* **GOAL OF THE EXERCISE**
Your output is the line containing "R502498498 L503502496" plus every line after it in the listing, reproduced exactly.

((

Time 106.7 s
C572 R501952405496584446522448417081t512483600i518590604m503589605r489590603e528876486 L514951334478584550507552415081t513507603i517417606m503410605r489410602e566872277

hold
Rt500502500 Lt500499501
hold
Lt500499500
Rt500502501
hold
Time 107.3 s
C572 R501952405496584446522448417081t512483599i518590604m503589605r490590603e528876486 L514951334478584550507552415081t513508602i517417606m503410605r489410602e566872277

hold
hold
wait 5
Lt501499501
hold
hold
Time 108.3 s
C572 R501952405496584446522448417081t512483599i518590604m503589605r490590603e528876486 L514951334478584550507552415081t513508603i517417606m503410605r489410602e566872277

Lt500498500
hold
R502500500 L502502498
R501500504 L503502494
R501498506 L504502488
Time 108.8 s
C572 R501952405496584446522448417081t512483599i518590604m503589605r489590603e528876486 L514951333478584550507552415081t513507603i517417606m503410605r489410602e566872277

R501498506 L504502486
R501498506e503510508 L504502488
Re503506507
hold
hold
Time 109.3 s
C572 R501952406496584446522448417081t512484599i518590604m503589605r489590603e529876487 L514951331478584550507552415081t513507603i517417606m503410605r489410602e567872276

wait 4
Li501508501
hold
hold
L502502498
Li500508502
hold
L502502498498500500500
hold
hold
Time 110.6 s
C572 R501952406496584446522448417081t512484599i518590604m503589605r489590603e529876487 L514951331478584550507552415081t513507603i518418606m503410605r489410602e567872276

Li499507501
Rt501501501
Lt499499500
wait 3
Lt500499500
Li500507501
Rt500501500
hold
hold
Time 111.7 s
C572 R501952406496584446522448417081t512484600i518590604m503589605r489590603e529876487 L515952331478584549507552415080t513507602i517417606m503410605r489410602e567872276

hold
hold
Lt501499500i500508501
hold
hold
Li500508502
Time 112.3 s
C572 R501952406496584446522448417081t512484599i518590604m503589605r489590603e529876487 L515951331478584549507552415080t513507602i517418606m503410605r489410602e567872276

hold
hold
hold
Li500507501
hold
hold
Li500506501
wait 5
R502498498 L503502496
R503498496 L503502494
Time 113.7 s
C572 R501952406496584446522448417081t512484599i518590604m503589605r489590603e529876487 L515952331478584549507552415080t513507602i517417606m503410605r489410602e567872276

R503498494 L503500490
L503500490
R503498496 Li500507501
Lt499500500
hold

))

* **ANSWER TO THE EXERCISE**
R502498498 L503502496
R503498496 L503502494
Time 113.7 s
C572 R501952406496584446522448417081t512484599i518590604m503589605r489590603e529876487 L515952331478584549507552415080t513507602i517417606m503410605r489410602e567872276

R503498494 L503500490
L503500490
R503498496 Li500507501
Lt499500500
hold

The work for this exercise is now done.